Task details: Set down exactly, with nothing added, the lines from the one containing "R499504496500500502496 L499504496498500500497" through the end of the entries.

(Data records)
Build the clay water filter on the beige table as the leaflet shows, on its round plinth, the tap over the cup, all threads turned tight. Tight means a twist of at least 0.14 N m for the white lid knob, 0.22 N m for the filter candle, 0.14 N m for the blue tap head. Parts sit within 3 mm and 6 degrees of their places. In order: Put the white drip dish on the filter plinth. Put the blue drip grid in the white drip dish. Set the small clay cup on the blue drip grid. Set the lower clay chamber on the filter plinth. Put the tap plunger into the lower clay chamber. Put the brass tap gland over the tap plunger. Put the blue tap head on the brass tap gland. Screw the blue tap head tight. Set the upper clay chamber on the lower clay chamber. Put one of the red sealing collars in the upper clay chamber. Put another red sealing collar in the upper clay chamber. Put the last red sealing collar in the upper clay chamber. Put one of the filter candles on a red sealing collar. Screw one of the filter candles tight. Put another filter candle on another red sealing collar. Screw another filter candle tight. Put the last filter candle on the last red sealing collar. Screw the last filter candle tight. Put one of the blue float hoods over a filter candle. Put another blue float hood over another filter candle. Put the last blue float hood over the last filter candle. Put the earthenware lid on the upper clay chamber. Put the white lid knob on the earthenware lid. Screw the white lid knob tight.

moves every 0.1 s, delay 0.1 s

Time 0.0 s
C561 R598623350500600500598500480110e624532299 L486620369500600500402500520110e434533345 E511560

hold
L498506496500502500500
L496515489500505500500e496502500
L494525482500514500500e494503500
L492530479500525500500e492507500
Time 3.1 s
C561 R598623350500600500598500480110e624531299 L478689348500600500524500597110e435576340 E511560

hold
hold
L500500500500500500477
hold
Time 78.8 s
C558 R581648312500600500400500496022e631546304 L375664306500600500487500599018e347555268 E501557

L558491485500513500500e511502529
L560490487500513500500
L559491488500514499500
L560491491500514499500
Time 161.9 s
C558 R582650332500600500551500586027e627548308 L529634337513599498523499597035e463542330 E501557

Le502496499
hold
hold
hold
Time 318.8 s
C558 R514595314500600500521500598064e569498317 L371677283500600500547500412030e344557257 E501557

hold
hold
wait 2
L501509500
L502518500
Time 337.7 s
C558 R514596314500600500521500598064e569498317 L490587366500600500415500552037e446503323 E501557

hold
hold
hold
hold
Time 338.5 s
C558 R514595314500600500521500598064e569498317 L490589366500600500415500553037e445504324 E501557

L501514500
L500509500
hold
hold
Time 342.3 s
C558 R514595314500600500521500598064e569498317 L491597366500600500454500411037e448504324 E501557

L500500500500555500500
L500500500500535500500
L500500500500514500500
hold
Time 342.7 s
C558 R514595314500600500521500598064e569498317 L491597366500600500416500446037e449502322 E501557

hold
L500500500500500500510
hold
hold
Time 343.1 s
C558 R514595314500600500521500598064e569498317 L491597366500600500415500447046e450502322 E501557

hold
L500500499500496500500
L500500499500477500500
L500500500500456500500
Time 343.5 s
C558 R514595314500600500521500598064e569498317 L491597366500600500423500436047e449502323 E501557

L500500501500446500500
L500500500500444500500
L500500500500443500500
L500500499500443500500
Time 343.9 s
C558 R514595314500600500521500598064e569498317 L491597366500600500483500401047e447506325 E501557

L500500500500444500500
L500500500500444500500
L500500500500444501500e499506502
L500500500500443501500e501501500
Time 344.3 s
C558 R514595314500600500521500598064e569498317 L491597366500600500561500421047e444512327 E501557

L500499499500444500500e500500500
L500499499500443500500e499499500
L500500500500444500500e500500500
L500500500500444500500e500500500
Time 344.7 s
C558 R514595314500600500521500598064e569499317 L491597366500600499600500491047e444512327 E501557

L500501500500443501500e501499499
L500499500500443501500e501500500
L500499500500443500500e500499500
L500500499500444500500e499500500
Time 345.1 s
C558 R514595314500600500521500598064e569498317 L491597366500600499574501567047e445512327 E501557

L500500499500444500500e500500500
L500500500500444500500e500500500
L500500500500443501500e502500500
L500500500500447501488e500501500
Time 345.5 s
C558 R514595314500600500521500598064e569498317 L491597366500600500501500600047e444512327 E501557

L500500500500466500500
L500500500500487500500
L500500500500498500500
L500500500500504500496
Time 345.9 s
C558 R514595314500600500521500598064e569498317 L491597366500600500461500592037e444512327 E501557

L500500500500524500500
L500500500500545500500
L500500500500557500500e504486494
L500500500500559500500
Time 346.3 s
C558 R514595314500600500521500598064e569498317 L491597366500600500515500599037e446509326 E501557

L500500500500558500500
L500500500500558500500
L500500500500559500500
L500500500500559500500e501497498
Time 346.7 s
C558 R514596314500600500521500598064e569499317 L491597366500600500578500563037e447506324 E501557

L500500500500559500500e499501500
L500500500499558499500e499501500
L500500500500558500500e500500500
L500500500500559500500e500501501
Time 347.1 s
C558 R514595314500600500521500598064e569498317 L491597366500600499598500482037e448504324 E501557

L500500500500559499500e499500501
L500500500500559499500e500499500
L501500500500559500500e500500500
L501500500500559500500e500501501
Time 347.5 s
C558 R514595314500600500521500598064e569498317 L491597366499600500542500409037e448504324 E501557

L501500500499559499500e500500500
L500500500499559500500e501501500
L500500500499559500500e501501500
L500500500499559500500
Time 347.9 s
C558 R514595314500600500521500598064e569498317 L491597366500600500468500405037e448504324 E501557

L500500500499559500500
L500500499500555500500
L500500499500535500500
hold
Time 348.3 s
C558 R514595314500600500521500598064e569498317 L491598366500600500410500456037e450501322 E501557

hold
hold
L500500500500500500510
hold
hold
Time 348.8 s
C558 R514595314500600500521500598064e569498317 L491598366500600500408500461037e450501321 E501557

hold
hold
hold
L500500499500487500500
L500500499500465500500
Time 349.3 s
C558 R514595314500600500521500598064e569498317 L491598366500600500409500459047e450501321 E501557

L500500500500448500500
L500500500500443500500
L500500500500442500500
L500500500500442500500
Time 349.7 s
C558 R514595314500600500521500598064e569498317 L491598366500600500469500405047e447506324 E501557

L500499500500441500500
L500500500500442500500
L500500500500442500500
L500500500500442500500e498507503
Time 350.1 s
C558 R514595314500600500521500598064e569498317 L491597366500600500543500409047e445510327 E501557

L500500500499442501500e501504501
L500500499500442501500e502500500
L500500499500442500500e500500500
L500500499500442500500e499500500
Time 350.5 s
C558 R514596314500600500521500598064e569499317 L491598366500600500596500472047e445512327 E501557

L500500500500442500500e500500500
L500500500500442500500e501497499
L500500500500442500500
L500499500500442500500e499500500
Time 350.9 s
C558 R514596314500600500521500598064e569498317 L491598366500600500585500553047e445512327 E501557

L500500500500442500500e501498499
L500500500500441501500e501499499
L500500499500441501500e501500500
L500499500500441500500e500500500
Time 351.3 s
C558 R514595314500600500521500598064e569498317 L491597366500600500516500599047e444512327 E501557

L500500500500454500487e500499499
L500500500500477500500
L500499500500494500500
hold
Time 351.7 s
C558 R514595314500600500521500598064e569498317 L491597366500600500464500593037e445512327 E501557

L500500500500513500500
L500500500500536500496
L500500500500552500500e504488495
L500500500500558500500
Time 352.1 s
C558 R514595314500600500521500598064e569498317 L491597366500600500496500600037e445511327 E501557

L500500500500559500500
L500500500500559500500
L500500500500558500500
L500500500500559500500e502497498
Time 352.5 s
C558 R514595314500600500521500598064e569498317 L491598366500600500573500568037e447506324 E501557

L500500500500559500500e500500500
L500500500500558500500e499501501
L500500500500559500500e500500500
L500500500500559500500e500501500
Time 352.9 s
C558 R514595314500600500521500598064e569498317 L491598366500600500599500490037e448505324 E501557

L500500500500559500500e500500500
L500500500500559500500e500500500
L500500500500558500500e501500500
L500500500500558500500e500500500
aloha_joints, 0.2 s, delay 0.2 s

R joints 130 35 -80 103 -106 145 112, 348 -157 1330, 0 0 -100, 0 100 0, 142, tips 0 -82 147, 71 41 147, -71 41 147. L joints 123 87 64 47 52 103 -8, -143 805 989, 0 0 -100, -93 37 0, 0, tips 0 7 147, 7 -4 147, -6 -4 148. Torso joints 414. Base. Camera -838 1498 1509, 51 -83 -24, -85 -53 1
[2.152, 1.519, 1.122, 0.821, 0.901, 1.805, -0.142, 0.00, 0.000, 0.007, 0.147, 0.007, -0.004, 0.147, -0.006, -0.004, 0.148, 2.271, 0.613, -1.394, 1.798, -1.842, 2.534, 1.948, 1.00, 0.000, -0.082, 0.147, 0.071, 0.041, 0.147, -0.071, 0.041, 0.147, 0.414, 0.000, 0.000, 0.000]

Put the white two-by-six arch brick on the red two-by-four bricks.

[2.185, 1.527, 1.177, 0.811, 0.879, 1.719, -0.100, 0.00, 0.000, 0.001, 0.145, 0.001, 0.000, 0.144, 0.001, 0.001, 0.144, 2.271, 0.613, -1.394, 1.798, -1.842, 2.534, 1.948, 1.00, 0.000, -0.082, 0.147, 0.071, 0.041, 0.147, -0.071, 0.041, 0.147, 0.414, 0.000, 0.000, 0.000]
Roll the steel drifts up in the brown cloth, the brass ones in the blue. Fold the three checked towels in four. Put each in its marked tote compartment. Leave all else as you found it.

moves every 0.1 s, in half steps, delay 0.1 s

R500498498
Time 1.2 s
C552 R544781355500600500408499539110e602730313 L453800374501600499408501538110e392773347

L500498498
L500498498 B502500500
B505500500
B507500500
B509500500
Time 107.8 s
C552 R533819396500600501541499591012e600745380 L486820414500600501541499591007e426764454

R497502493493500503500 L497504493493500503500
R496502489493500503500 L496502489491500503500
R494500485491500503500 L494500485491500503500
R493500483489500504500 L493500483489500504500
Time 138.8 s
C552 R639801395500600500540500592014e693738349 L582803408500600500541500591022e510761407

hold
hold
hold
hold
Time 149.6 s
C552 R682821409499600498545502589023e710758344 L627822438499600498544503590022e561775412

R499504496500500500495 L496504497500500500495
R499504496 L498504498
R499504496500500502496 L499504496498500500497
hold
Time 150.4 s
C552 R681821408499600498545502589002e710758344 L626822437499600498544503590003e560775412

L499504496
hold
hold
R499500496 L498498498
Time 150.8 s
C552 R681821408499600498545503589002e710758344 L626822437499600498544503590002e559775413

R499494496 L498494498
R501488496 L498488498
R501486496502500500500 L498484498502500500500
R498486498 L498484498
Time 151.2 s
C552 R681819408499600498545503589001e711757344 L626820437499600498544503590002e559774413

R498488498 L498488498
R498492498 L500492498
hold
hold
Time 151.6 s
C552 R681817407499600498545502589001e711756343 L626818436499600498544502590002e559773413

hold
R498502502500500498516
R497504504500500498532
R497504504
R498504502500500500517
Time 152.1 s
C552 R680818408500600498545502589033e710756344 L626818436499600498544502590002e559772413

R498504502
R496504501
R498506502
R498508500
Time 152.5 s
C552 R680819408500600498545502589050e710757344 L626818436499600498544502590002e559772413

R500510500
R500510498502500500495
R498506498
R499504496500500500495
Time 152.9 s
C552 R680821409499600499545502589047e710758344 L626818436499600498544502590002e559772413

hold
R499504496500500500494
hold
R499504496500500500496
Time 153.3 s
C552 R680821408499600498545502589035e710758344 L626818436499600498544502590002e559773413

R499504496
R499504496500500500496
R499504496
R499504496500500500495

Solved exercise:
R499504496500500502496 L499504496498500500497
hold
Time 150.4 s
C552 R681821408499600498545502589002e710758344 L626822437499600498544503590003e560775412

L499504496
hold
hold
R499500496 L498498498
Time 150.8 s
C552 R681821408499600498545503589002e710758344 L626822437499600498544503590002e559775413

R499494496 L498494498
R501488496 L498488498
R501486496502500500500 L498484498502500500500
R498486498 L498484498
Time 151.2 s
C552 R681819408499600498545503589001e711757344 L626820437499600498544503590002e559774413

R498488498 L498488498
R498492498 L500492498
hold
hold
Time 151.6 s
C552 R681817407499600498545502589001e711756343 L626818436499600498544502590002e559773413

hold
R498502502500500498516
R497504504500500498532
R497504504
R498504502500500500517
Time 152.1 s
C552 R680818408500600498545502589033e710756344 L626818436499600498544502590002e559772413

R498504502
R496504501
R498506502
R498508500
Time 152.5 s
C552 R680819408500600498545502589050e710757344 L626818436499600498544502590002e559772413

R500510500
R500510498502500500495
R498506498
R499504496500500500495
Time 152.9 s
C552 R680821409499600499545502589047e710758344 L626818436499600498544502590002e559772413

hold
R499504496500500500494
hold
R499504496500500500496
Time 153.3 s
C552 R680821408499600498545502589035e710758344 L626818436499600498544502590002e559773413

R499504496
R499504496500500500496
R499504496
R499504496500500500495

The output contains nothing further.